For the first exercise, what exactly is meant by the “same” interface? The strictest definition would be for make, suit, and value to accept and return the same values as before; I doubt that is the intent, because the advantage of representing card values as integers would be lost.

A weaker definition would be for the functions to accept the same values, but allow their return values to change. This would result in (make :clubs (value (make :clubs :K))) being invalid (which might be OK).

If the value parameter for the make function becomes an integer, then (make :clubs (value (make :clubs 12))) is valid.


Hi @cyberneticist,

What I mean by “same interface” is that you can call the same functions and expect the same behavior, regardless of how the card is represented in code. By making the function the interface, it doesn’t matter if they’re represented as maps or vectors or whatever.

Rock on!


Hi @ericnormand,

I’m still unclear about which invariants need to be satisfied in order for the behaviour to be considered the same. The make function returns a card. If the card’s value is represented as a keyword, then (make :clubs :K) will return [:clubs :K]. If an integer representation is used, then (make :clubs :K) will return [:clubs 13]. The representation is exposed in a way that it typically isn’t in OO, but that’s OK so long as it is operated on via the functional abstractions.

But should (value [:clubs 13]) return 13 or :K? Are the values returned by the value function part of the behaviour we need to preserve?
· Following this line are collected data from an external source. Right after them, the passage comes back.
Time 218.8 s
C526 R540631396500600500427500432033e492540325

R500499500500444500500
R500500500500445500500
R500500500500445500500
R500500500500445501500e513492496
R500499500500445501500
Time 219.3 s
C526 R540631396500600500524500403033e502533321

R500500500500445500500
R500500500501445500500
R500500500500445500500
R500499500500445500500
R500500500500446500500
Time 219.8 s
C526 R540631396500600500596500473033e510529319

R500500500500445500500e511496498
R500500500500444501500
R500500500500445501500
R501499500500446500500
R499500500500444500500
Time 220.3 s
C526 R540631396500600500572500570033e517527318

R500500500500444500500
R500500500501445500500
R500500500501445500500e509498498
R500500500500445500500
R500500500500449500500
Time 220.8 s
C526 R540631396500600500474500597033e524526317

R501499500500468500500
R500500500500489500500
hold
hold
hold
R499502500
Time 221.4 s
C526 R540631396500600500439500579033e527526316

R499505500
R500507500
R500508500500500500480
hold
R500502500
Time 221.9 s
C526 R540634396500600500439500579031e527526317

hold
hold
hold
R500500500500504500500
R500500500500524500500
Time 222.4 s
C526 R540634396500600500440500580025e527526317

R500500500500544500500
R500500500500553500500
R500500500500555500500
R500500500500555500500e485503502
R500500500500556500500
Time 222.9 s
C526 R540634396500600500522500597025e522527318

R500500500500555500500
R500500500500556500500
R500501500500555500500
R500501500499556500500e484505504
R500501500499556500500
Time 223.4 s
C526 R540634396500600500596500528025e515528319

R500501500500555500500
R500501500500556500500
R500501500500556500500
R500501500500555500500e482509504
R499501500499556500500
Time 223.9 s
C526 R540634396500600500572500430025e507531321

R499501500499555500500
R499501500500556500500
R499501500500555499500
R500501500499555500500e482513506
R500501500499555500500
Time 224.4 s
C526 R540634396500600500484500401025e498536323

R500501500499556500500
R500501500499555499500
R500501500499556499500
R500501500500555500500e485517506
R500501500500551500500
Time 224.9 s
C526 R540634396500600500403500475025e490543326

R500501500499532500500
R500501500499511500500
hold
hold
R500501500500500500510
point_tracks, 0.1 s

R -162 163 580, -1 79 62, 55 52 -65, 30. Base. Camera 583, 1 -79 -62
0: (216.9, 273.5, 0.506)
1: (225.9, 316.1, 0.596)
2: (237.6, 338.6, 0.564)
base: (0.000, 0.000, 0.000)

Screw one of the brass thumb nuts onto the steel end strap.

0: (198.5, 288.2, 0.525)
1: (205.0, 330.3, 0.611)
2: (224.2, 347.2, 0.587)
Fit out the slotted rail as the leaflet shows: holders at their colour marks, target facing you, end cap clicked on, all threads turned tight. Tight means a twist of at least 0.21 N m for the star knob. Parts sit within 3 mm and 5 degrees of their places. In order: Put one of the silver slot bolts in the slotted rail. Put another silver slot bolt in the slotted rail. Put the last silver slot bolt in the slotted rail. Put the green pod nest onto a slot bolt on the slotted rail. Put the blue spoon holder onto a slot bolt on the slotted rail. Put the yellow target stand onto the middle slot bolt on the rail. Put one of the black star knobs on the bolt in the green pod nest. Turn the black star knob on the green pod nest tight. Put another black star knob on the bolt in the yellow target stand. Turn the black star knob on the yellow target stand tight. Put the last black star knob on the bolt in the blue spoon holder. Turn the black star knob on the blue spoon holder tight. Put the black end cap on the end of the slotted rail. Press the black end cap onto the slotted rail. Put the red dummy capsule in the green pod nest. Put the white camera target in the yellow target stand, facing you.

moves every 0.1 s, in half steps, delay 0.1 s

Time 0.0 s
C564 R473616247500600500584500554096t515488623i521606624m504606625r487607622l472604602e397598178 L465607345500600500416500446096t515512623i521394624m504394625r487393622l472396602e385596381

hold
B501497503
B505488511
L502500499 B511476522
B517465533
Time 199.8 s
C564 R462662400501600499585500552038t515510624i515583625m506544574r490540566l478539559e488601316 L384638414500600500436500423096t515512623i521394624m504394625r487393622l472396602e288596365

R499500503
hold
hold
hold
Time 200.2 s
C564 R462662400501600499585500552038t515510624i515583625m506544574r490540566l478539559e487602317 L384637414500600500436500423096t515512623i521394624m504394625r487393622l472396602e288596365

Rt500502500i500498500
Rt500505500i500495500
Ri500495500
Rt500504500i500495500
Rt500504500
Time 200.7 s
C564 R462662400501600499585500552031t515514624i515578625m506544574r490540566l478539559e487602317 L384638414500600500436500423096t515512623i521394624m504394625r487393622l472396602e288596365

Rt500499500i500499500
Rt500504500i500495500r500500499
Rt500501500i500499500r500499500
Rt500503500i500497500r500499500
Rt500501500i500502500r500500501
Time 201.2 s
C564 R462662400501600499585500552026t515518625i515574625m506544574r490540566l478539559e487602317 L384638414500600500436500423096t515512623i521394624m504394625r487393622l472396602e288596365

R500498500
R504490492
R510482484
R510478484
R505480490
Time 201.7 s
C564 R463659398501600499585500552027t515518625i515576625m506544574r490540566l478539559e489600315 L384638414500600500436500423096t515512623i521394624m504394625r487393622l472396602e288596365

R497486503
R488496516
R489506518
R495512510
If, for this example, it must continue to return :K, then the advantage of the integer representation is lost (keywords are converted to integers, only to be converted back again immediately – though I suppose numeric-value could still exploit the integer representation if it ceases to use the value function). Alternatively, if it returns 13, then (make :clubs (value (make :clubs :K))) is invalid.

Or does the preservation of behaviour not extend to the parameters of the “constructor”, the make function? In that case, the constructor call would become (make :clubs 13), we get the benefits of the integer representation, and (make :clubs (value (make :clubs :13))) would be valid.

To put it another way: The values returned by make change to reflect the internal representation of a card, but that isn’t considered a change in behaviour because “card” is treated as a black box. Is the card’s value returned by the value function also considered a black box whose internal representation may change (from a keyword to an integer)?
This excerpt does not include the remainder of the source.